Tout fout le camp. Même les papillons. A force de remembrements, d’engrais, de pesticides, d’assèchement de zones humides, d’agriculture intensive mais aussi d’urbanisation galopante, les milieux servant d’habitats aux invertébrés se réduisent comme peau de chagrin. Et avec eux leurs populations d’insectes de toutes espèces. A commencer par les papillons.
“On a pu observer d’autant plus facilement la diminution de leurs effectifs, pour des espèces rares mais aussi des espèces communes voire très communes, qu’ils sont étudiés depuis très longtemps”, remarque Floriane Karas, du Gretia, groupe d’étude des invertébrés armoricains basé à Rennes.

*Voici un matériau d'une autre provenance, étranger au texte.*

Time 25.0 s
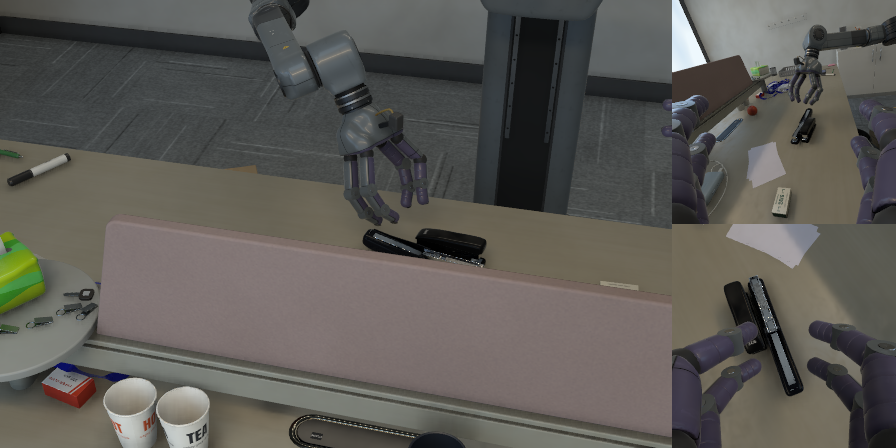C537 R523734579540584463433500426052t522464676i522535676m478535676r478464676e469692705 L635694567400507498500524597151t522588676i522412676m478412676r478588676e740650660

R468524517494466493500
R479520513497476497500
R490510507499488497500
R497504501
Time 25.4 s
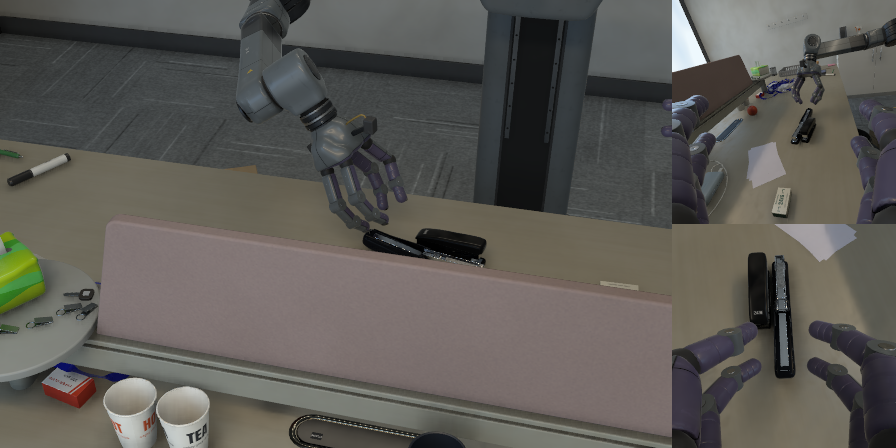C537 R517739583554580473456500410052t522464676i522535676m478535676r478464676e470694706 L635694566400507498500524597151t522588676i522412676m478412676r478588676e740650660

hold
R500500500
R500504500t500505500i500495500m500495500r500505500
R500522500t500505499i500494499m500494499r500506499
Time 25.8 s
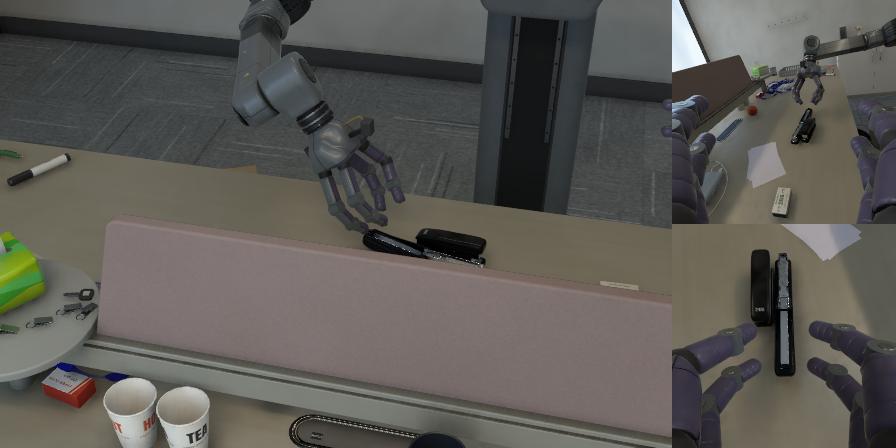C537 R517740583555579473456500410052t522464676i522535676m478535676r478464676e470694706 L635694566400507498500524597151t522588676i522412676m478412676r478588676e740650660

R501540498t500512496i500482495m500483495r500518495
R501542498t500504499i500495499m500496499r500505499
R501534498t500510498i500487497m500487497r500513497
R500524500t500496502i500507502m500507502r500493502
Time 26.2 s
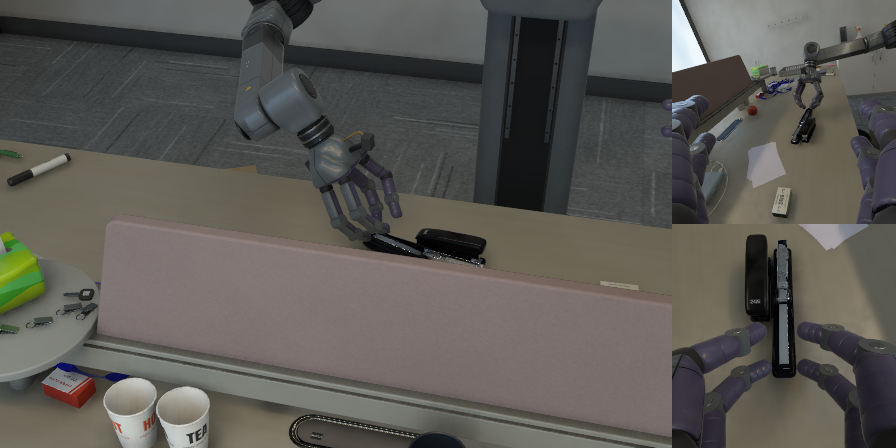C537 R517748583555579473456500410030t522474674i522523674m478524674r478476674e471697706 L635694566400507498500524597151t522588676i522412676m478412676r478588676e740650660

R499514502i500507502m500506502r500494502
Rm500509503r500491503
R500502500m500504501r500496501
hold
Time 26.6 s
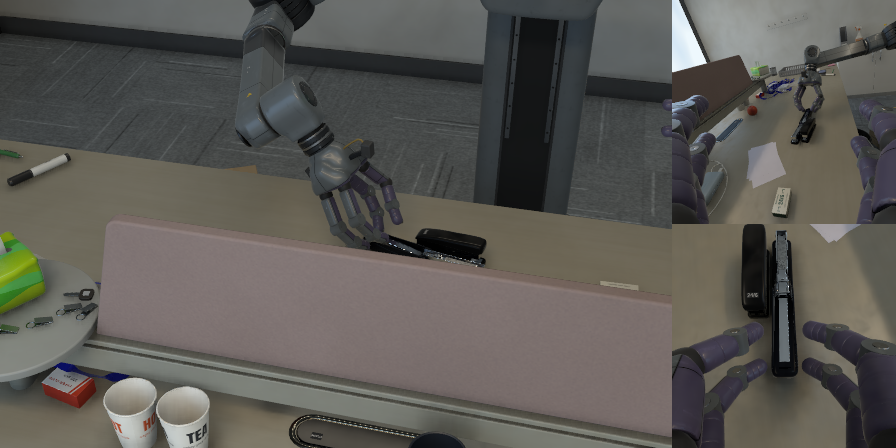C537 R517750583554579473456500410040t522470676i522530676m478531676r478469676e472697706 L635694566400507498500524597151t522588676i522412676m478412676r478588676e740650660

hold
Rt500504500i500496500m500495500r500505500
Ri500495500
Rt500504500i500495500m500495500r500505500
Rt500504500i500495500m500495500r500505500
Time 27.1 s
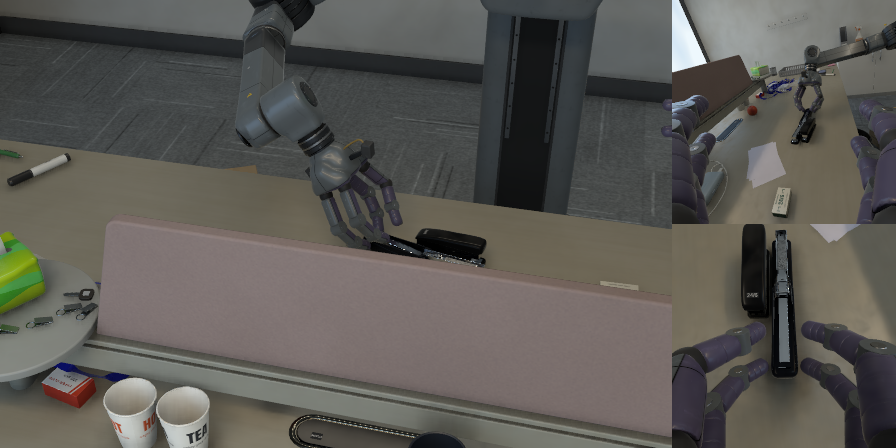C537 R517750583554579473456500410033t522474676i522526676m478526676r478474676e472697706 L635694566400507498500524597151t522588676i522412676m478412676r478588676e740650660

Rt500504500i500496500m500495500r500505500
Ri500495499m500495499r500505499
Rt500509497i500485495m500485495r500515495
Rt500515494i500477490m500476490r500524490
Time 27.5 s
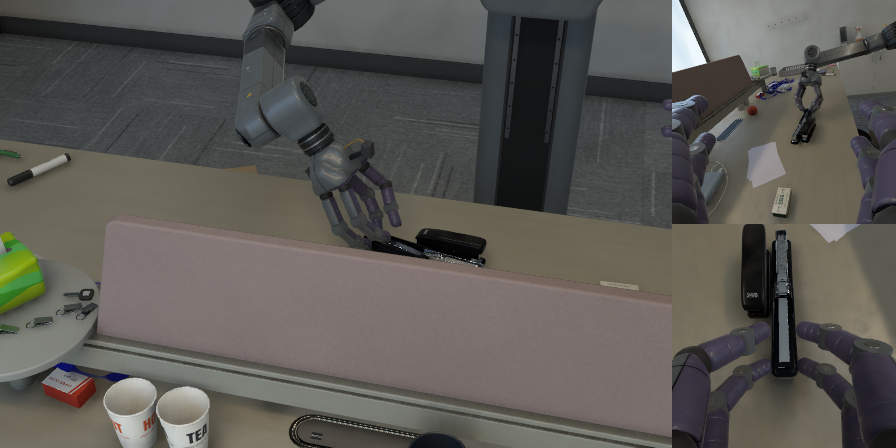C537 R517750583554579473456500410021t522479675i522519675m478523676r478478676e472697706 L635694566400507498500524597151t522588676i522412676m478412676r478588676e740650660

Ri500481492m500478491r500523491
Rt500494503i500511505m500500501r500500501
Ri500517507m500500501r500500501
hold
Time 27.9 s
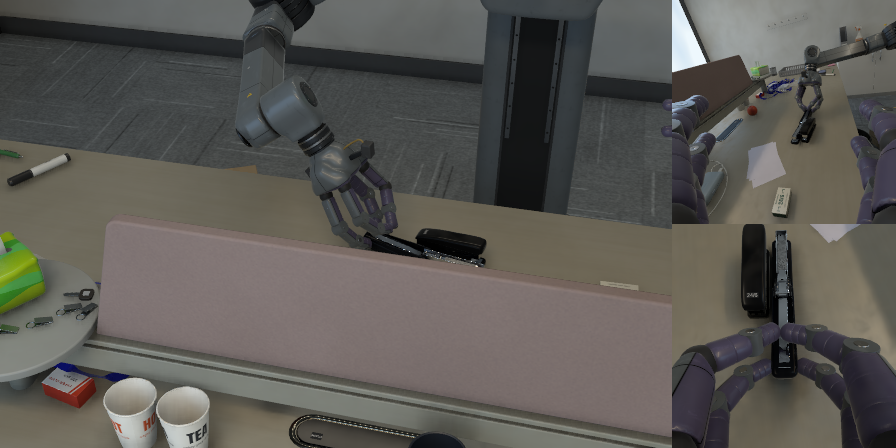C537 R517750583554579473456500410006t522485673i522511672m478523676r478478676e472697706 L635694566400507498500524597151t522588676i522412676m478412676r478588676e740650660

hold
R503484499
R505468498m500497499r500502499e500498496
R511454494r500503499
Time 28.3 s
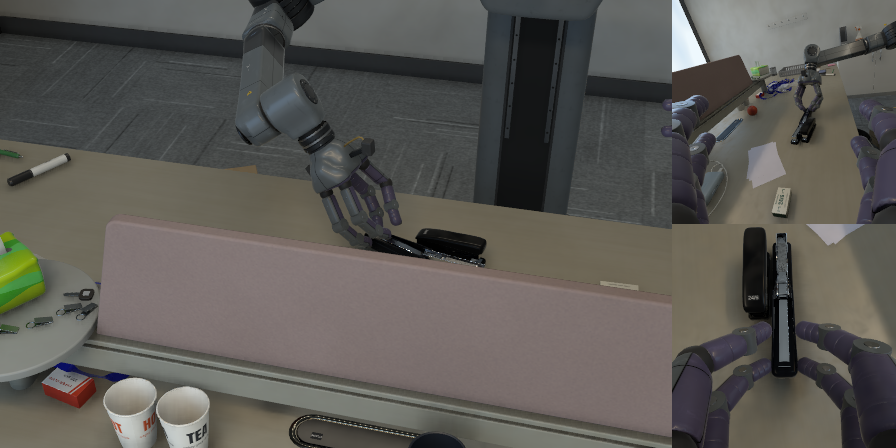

D’où l’opération engagée il y a deux ans par le Gretia pour prolonger une initiative lancée en 2004 par l’association Costarmoricaine VivArmor Nature. A savoir: inciter les jardiniers à ménager des espaces sauvages ou du moins à préserver ou semer des plantes “hôtes” favorables au développement des chenilles et papillons, à l’abri de toute agressions chimique ou mécanique.
“Il suffit de quelques mètres carrés, souligne Floriane Karas, d’un coin de nature favorable au déroulement de tout un cycle de vie”.
Dans les Côtes d’Armor, où 25% des espèces étaient en déclin, l’opération a suscité la création de 200 “refuges”. Les jardiniers ont sans doute compris le rôle essentiel que jouait le gracile lépidoptère dans leur jardin, notamment comme pollinisateur, tandis que leurs “refuges” favorisaient la biodiversité de leurs espaces naturels et une régulation des espèces. Reste maintenant au Gretia, malgré ses modestes moyens (quatre salariés formés en bio-écologie pour quelque 180 adhérents), à sensibiliser tout le grand ouest.
“Le papillon est d’abord un prétexte pour que les gens prennent conscience de ce qui se passe dans leurs jardins mais aussi leur parler du rôle des insectes et des invertébrés dans les écosystèmes”, avoue Floriane Karas, qui évoque la fertilisation des plantes mais aussi le recyclage des sols et la transformation des végétaux. Les invertébrés sont en effet depuis longtemps les parents pauvres des études zoologiques. Et un refuge doit profiter à toute une chaîne d’insectes, avec mention spéciale pour les abeilles et les bourdons qui assurent les trois quarts de la pollinisation des plantes mais dont les populations, au moins domestiques, sont elles aussi victimes ces dernières années de pertes alarmantes.
“80% des plantes cultivées qui servent à nourrir l’homme ont besoin d’être pollinisées par des insectes, indique Floriane Karas. L’enjeu à terme c’est tout simplement la survie de l’être humain”.